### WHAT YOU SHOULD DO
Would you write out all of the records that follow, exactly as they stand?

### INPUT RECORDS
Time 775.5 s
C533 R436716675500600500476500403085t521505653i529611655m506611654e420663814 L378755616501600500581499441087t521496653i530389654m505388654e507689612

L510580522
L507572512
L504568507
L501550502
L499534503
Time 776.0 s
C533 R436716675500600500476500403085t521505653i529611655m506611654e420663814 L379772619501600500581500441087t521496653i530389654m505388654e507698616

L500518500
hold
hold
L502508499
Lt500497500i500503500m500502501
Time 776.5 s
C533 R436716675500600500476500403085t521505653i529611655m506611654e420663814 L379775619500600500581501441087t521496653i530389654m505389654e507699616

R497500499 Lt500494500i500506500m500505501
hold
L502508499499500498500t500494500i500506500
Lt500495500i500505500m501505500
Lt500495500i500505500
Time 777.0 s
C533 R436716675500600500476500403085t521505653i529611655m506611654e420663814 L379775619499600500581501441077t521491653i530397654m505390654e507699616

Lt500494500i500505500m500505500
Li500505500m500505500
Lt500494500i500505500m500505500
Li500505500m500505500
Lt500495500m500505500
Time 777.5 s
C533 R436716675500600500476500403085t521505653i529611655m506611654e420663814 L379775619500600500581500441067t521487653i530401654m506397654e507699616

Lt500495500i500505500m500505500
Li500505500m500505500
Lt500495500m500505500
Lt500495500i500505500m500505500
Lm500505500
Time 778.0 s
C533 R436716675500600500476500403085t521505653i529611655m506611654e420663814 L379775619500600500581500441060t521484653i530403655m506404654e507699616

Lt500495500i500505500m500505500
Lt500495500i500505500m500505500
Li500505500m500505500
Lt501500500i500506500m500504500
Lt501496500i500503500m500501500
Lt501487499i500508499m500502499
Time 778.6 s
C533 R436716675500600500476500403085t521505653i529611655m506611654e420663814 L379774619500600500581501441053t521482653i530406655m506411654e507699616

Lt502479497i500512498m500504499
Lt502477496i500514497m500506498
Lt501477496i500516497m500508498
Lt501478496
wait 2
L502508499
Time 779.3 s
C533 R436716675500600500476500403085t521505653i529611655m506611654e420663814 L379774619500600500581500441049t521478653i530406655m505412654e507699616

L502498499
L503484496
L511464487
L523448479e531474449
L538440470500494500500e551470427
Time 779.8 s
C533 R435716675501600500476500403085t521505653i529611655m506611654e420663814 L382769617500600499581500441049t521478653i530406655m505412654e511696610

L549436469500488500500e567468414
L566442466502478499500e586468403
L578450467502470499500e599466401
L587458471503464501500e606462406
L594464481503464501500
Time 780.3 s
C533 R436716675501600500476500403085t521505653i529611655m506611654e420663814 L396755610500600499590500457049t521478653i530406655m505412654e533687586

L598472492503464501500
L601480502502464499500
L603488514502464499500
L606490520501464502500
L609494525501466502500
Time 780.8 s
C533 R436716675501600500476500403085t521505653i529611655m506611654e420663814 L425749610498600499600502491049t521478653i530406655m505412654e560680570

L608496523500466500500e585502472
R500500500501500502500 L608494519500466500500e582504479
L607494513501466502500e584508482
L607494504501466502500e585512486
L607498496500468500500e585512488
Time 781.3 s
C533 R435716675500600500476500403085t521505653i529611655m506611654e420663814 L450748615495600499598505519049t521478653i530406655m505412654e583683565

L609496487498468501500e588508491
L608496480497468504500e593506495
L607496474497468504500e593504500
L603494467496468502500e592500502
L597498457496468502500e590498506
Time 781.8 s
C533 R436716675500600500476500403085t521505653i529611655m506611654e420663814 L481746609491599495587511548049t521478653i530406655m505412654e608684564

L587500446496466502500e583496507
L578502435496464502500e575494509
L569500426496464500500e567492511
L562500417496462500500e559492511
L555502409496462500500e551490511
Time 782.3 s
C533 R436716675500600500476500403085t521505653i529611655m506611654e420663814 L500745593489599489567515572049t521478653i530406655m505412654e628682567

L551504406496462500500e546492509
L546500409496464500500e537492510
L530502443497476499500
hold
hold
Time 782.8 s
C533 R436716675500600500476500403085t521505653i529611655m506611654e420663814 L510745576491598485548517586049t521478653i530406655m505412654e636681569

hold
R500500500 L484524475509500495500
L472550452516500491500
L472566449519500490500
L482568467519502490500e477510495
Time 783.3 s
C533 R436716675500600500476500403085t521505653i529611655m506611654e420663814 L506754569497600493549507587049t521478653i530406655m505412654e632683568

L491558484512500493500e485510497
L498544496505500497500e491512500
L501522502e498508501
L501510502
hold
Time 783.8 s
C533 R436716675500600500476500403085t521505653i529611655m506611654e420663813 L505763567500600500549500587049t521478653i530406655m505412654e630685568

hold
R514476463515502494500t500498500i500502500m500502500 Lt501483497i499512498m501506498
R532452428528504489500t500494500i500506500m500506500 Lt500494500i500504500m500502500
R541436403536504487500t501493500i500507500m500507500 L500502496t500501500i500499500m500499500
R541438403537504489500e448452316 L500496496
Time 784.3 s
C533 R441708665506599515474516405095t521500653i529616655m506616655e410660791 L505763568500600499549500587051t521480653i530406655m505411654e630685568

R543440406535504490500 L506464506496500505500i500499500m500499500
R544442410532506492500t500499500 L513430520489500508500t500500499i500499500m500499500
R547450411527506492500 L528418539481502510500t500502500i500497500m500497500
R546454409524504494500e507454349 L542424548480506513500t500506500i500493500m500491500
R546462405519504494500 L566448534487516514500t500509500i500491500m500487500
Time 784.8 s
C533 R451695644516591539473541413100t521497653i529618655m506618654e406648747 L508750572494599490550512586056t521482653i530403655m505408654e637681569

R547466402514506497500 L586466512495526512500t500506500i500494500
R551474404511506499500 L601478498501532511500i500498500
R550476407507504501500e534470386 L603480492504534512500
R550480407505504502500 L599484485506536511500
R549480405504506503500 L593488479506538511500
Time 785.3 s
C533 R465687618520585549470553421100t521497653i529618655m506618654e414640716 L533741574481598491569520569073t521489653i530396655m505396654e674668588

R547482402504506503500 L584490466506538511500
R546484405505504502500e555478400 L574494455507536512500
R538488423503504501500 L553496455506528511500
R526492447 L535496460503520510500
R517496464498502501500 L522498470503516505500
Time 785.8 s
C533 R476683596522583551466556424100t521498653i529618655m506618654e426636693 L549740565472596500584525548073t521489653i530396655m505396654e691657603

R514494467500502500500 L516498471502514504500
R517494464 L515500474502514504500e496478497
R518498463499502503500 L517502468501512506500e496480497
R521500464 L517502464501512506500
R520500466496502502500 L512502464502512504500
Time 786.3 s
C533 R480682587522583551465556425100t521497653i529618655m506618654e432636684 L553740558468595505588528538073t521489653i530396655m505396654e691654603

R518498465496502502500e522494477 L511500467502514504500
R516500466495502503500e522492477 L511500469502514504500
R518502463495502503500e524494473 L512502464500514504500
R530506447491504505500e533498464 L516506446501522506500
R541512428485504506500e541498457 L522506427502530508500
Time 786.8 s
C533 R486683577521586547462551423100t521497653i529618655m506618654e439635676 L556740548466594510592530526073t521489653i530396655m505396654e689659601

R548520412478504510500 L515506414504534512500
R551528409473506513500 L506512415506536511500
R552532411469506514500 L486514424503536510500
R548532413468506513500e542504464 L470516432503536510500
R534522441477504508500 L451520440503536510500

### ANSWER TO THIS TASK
Time 775.5 s
C533 R436716675500600500476500403085t521505653i529611655m506611654e420663814 L378755616501600500581499441087t521496653i530389654m505388654e507689612

L510580522
L507572512
L504568507
L501550502
L499534503
Time 776.0 s
C533 R436716675500600500476500403085t521505653i529611655m506611654e420663814 L379772619501600500581500441087t521496653i530389654m505388654e507698616

L500518500
hold
hold
L502508499
Lt500497500i500503500m500502501
Time 776.5 s
C533 R436716675500600500476500403085t521505653i529611655m506611654e420663814 L379775619500600500581501441087t521496653i530389654m505389654e507699616

R497500499 Lt500494500i500506500m500505501
hold
L502508499499500498500t500494500i500506500
Lt500495500i500505500m501505500
Lt500495500i500505500
Time 777.0 s
C533 R436716675500600500476500403085t521505653i529611655m506611654e420663814 L379775619499600500581501441077t521491653i530397654m505390654e507699616

Lt500494500i500505500m500505500
Li500505500m500505500
Lt500494500i500505500m500505500
Li500505500m500505500
Lt500495500m500505500
Time 777.5 s
C533 R436716675500600500476500403085t521505653i529611655m506611654e420663814 L379775619500600500581500441067t521487653i530401654m506397654e507699616

Lt500495500i500505500m500505500
Li500505500m500505500
Lt500495500m500505500
Lt500495500i500505500m500505500
Lm500505500
Time 778.0 s
C533 R436716675500600500476500403085t521505653i529611655m506611654e420663814 L379775619500600500581500441060t521484653i530403655m506404654e507699616

Lt500495500i500505500m500505500
Lt500495500i500505500m500505500
Li500505500m500505500
Lt501500500i500506500m500504500
Lt501496500i500503500m500501500
Lt501487499i500508499m500502499
Time 778.6 s
C533 R436716675500600500476500403085t521505653i529611655m506611654e420663814 L379774619500600500581501441053t521482653i530406655m506411654e507699616

Lt502479497i500512498m500504499
Lt502477496i500514497m500506498
Lt501477496i500516497m500508498
Lt501478496
wait 2
L502508499
Time 779.3 s
C533 R436716675500600500476500403085t521505653i529611655m506611654e420663814 L379774619500600500581500441049t521478653i530406655m505412654e507699616

L502498499
L503484496
L511464487
L523448479e531474449
L538440470500494500500e551470427
Time 779.8 s
C533 R435716675501600500476500403085t521505653i529611655m506611654e420663814 L382769617500600499581500441049t521478653i530406655m505412654e511696610

L549436469500488500500e567468414
L566442466502478499500e586468403
L578450467502470499500e599466401
L587458471503464501500e606462406
L594464481503464501500
Time 780.3 s
C533 R436716675501600500476500403085t521505653i529611655m506611654e420663814 L396755610500600499590500457049t521478653i530406655m505412654e533687586

L598472492503464501500
L601480502502464499500
L603488514502464499500
L606490520501464502500
L609494525501466502500
Time 780.8 s
C533 R436716675501600500476500403085t521505653i529611655m506611654e420663814 L425749610498600499600502491049t521478653i530406655m505412654e560680570

L608496523500466500500e585502472
R500500500501500502500 L608494519500466500500e582504479
L607494513501466502500e584508482
L607494504501466502500e585512486
L607498496500468500500e585512488
Time 781.3 s
C533 R435716675500600500476500403085t521505653i529611655m506611654e420663814 L450748615495600499598505519049t521478653i530406655m505412654e583683565

L609496487498468501500e588508491
L608496480497468504500e593506495
L607496474497468504500e593504500
L603494467496468502500e592500502
L597498457496468502500e590498506
Time 781.8 s
C533 R436716675500600500476500403085t521505653i529611655m506611654e420663814 L481746609491599495587511548049t521478653i530406655m505412654e608684564

L587500446496466502500e583496507
L578502435496464502500e575494509
L569500426496464500500e567492511
L562500417496462500500e559492511
L555502409496462500500e551490511
Time 782.3 s
C533 R436716675500600500476500403085t521505653i529611655m506611654e420663814 L500745593489599489567515572049t521478653i530406655m505412654e628682567

L551504406496462500500e546492509
L546500409496464500500e537492510
L530502443497476499500
hold
hold
Time 782.8 s
C533 R436716675500600500476500403085t521505653i529611655m506611654e420663814 L510745576491598485548517586049t521478653i530406655m505412654e636681569

hold
R500500500 L484524475509500495500
L472550452516500491500
L472566449519500490500
L482568467519502490500e477510495
Time 783.3 s
C533 R436716675500600500476500403085t521505653i529611655m506611654e420663814 L506754569497600493549507587049t521478653i530406655m505412654e632683568

L491558484512500493500e485510497
L498544496505500497500e491512500
L501522502e498508501
L501510502
hold
Time 783.8 s
C533 R436716675500600500476500403085t521505653i529611655m506611654e420663813 L505763567500600500549500587049t521478653i530406655m505412654e630685568

hold
R514476463515502494500t500498500i500502500m500502500 Lt501483497i499512498m501506498
R532452428528504489500t500494500i500506500m500506500 Lt500494500i500504500m500502500
R541436403536504487500t501493500i500507500m500507500 L500502496t500501500i500499500m500499500
R541438403537504489500e448452316 L500496496
Time 784.3 s
C533 R441708665506599515474516405095t521500653i529616655m506616655e410660791 L505763568500600499549500587051t521480653i530406655m505411654e630685568

R543440406535504490500 L506464506496500505500i500499500m500499500
R544442410532506492500t500499500 L513430520489500508500t500500499i500499500m500499500
R547450411527506492500 L528418539481502510500t500502500i500497500m500497500
R546454409524504494500e507454349 L542424548480506513500t500506500i500493500m500491500
R546462405519504494500 L566448534487516514500t500509500i500491500m500487500
Time 784.8 s
C533 R451695644516591539473541413100t521497653i529618655m506618654e406648747 L508750572494599490550512586056t521482653i530403655m505408654e637681569

R547466402514506497500 L586466512495526512500t500506500i500494500
R551474404511506499500 L601478498501532511500i500498500
R550476407507504501500e534470386 L603480492504534512500
R550480407505504502500 L599484485506536511500
R549480405504506503500 L593488479506538511500
Time 785.3 s
C533 R465687618520585549470553421100t521497653i529618655m506618654e414640716 L533741574481598491569520569073t521489653i530396655m505396654e674668588

R547482402504506503500 L584490466506538511500
R546484405505504502500e555478400 L574494455507536512500
R538488423503504501500 L553496455506528511500
R526492447 L535496460503520510500
R517496464498502501500 L522498470503516505500
Time 785.8 s
C533 R476683596522583551466556424100t521498653i529618655m506618654e426636693 L549740565472596500584525548073t521489653i530396655m505396654e691657603

R514494467500502500500 L516498471502514504500
R517494464 L515500474502514504500e496478497
R518498463499502503500 L517502468501512506500e496480497
R521500464 L517502464501512506500
R520500466496502502500 L512502464502512504500
Time 786.3 s
C533 R480682587522583551465556425100t521497653i529618655m506618654e432636684 L553740558468595505588528538073t521489653i530396655m505396654e691654603

R518498465496502502500e522494477 L511500467502514504500
R516500466495502503500e522492477 L511500469502514504500
R518502463495502503500e524494473 L512502464500514504500
R530506447491504505500e533498464 L516506446501522506500
R541512428485504506500e541498457 L522506427502530508500
Time 786.8 s
C533 R486683577521586547462551423100t521497653i529618655m506618654e439635676 L556740548466594510592530526073t521489653i530396655m505396654e689659601

R548520412478504510500 L515506414504534512500
R551528409473506513500 L506512415506536511500
R552532411469506514500 L486514424503536510500
R548532413468506513500e542504464 L470516432503536510500
R534522441477504508500 L451520440503536510500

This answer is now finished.